The Seahawks have hardly gotten to use him at all.
“This whole year watching every single game was frustrating,” Harvin said. “But having great teammates and great coaches, it was good to be on the sideline and watch those guys perform. Guys like Doug (Baldwin) and (Jermaine) Kearse, to watch those guys perform, it was good.”
Those players have managed to keep the receiving group afloat without Harvin and Sidney Rice, another star target who was put on injured reserve with a torn ACL. Both Baldwin and Kearse made key plays in the NFC Championship Game even though some analysts look down upon them because they were both undrafted players.

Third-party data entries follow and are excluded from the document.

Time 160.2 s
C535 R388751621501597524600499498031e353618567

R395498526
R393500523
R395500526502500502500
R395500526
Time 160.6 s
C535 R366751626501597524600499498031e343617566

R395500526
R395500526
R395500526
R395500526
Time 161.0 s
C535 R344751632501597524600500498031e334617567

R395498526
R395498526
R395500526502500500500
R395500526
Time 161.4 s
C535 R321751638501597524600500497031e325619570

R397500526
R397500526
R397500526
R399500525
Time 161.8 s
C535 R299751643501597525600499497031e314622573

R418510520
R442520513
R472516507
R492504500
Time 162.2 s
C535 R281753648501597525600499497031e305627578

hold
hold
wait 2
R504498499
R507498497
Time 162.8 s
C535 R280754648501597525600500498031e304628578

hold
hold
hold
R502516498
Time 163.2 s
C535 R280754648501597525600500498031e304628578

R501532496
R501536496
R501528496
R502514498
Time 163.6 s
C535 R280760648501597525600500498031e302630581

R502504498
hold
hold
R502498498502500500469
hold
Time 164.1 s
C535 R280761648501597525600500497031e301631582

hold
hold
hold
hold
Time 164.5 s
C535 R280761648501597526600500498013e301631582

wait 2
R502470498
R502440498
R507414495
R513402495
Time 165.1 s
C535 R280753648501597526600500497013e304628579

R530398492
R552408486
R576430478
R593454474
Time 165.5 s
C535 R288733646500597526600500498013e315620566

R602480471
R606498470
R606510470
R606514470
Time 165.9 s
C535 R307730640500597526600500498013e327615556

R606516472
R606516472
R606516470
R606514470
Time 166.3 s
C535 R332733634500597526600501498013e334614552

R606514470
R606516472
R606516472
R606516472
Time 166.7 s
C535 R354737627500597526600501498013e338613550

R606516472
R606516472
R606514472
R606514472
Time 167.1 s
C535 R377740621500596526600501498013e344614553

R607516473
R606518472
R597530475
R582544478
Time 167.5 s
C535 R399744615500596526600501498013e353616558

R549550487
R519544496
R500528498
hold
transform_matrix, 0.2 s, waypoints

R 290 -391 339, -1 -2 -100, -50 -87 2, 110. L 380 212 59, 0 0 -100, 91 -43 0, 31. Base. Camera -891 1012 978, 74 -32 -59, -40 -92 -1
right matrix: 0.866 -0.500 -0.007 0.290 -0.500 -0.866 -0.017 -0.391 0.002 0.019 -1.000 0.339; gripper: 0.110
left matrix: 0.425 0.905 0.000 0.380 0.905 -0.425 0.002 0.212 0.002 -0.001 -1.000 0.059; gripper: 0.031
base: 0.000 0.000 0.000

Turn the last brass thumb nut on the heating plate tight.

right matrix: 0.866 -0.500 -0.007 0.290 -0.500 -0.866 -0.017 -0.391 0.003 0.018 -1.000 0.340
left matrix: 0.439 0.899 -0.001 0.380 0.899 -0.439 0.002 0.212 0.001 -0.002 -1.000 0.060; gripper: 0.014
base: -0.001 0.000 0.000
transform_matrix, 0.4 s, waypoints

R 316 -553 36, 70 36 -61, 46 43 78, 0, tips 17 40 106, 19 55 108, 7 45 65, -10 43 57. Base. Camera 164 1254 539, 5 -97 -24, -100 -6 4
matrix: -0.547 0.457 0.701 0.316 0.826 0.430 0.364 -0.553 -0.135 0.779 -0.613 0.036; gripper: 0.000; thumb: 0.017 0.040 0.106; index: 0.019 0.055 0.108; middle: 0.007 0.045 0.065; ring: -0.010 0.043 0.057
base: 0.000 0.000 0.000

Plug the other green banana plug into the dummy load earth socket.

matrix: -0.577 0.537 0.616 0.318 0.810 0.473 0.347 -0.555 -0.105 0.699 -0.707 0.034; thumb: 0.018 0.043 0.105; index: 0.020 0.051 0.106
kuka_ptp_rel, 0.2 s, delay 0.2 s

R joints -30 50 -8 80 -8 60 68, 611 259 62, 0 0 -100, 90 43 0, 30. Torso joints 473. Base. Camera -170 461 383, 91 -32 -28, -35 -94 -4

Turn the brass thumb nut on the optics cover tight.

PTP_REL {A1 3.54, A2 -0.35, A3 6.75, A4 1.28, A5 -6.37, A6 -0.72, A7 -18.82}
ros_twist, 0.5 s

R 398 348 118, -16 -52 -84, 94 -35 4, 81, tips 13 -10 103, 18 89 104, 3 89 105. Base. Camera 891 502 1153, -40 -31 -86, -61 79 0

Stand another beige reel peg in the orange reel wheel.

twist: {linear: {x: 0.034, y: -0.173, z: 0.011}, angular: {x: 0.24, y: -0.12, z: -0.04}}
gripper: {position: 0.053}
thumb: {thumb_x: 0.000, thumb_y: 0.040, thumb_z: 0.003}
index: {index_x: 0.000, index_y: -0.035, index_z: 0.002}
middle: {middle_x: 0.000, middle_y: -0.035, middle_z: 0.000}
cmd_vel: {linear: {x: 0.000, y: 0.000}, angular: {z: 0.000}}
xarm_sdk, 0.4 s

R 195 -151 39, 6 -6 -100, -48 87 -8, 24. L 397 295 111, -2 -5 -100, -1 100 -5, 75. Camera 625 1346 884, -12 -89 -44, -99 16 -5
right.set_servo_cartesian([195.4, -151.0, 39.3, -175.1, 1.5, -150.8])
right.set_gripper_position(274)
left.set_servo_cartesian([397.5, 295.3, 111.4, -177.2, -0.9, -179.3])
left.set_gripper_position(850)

“To me, I think that’s a ridiculous statement because you can go down the list of all the guys who have been undrafted or picked up in later rounds,” Baldwin said. “For instance, (fourth-round pick) Richard Sherman. Or at the same position (as me), Victor Cruz going undrafted and now being one of the most dominant receivers in the game.”
The lack of pedigree among the Broncos receivers is sure to remain a topic all week. Having Harvin, a former first-round pick and star player available, should diffuse some of those questions and criticisms.
Harvin caught three passes against the saints before he was knocked out of the NFC divisional game with a concussion.
“I really don’t know if I was the exact same as I was in Minnesota,” he said of his physical level in that game. “I felt pretty good, good enough to play in a football game. I’ll leave it at that.”
If he’s good enough to play in this upcoming one, too, he might just be able to overshadow the previous 18.